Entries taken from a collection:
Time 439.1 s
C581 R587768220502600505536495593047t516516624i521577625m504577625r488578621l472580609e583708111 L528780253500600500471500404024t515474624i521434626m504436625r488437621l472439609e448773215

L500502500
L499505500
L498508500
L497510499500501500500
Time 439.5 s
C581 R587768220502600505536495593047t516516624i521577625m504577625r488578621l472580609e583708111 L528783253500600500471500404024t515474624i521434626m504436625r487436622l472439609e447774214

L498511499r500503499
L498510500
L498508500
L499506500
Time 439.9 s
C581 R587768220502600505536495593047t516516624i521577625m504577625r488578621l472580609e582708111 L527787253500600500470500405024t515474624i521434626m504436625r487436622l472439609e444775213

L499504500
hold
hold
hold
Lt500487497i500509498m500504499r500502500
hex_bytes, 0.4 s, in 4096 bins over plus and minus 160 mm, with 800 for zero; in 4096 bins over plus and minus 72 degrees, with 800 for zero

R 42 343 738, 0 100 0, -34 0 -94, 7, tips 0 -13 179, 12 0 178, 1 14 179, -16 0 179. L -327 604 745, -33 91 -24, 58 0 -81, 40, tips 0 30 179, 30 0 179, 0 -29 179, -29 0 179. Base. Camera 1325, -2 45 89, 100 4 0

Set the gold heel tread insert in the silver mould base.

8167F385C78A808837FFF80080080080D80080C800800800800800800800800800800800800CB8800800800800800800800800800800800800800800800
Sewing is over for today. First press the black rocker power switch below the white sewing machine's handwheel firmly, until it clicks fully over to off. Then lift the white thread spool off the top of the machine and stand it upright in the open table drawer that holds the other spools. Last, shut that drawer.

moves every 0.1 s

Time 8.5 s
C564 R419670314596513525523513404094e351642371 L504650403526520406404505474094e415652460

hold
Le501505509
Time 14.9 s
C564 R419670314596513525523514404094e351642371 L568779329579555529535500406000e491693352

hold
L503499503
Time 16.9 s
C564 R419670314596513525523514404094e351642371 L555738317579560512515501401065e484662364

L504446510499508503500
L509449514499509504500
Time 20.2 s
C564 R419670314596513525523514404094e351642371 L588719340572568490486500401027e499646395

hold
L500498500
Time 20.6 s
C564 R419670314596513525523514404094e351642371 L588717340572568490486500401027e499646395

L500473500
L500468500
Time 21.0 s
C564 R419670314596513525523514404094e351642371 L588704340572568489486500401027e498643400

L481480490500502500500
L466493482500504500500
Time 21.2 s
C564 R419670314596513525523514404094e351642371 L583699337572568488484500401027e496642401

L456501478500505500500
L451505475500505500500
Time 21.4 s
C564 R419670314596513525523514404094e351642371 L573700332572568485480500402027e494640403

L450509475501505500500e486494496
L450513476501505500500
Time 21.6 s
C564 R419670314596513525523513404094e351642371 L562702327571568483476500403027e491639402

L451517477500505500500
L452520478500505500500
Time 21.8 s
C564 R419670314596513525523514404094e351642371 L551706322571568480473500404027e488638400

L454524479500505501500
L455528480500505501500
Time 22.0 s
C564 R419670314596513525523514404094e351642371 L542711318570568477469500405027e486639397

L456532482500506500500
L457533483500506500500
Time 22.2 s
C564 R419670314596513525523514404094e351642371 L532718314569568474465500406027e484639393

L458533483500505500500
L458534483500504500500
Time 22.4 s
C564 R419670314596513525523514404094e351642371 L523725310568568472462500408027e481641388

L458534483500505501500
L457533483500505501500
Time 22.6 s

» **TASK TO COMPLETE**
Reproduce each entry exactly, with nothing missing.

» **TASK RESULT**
Time 439.1 s
C581 R587768220502600505536495593047t516516624i521577625m504577625r488578621l472580609e583708111 L528780253500600500471500404024t515474624i521434626m504436625r488437621l472439609e448773215

L500502500
L499505500
L498508500
L497510499500501500500
Time 439.5 s
C581 R587768220502600505536495593047t516516624i521577625m504577625r488578621l472580609e583708111 L528783253500600500471500404024t515474624i521434626m504436625r487436622l472439609e447774214

L498511499r500503499
L498510500
L498508500
L499506500
Time 439.9 s
C581 R587768220502600505536495593047t516516624i521577625m504577625r488578621l472580609e582708111 L527787253500600500470500405024t515474624i521434626m504436625r487436622l472439609e444775213

L499504500
hold
hold
hold
Lt500487497i500509498m500504499r500502500
hex_bytes, 0.4 s, in 4096 bins over plus and minus 160 mm, with 800 for zero; in 4096 bins over plus and minus 72 degrees, with 800 for zero

R 42 343 738, 0 100 0, -34 0 -94, 7, tips 0 -13 179, 12 0 178, 1 14 179, -16 0 179. L -327 604 745, -33 91 -24, 58 0 -81, 40, tips 0 30 179, 30 0 179, 0 -29 179, -29 0 179. Base. Camera 1325, -2 45 89, 100 4 0

Set the gold heel tread insert in the silver mould base.

8167F385C78A808837FFF80080080080D80080C800800800800800800800800800800800800CB8800800800800800800800800800800800800800800800
Sewing is over for today. First press the black rocker power switch below the white sewing machine's handwheel firmly, until it clicks fully over to off. Then lift the white thread spool off the top of the machine and stand it upright in the open table drawer that holds the other spools. Last, shut that drawer.

moves every 0.1 s

Time 8.5 s
C564 R419670314596513525523513404094e351642371 L504650403526520406404505474094e415652460

hold
Le501505509
Time 14.9 s
C564 R419670314596513525523514404094e351642371 L568779329579555529535500406000e491693352

hold
L503499503
Time 16.9 s
C564 R419670314596513525523514404094e351642371 L555738317579560512515501401065e484662364

L504446510499508503500
L509449514499509504500
Time 20.2 s
C564 R419670314596513525523514404094e351642371 L588719340572568490486500401027e499646395

hold
L500498500
Time 20.6 s
C564 R419670314596513525523514404094e351642371 L588717340572568490486500401027e499646395

L500473500
L500468500
Time 21.0 s
C564 R419670314596513525523514404094e351642371 L588704340572568489486500401027e498643400

L481480490500502500500
L466493482500504500500
Time 21.2 s
C564 R419670314596513525523514404094e351642371 L583699337572568488484500401027e496642401

L456501478500505500500
L451505475500505500500
Time 21.4 s
C564 R419670314596513525523514404094e351642371 L573700332572568485480500402027e494640403

L450509475501505500500e486494496
L450513476501505500500
Time 21.6 s
C564 R419670314596513525523513404094e351642371 L562702327571568483476500403027e491639402

L451517477500505500500
L452520478500505500500
Time 21.8 s
C564 R419670314596513525523514404094e351642371 L551706322571568480473500404027e488638400

L454524479500505501500
L455528480500505501500
Time 22.0 s
C564 R419670314596513525523514404094e351642371 L542711318570568477469500405027e486639397

L456532482500506500500
L457533483500506500500
Time 22.2 s
C564 R419670314596513525523514404094e351642371 L532718314569568474465500406027e484639393

L458533483500505500500
L458534483500504500500
Time 22.4 s
C564 R419670314596513525523514404094e351642371 L523725310568568472462500408027e481641388

L458534483500505501500
L457533483500505501500
Time 22.6 s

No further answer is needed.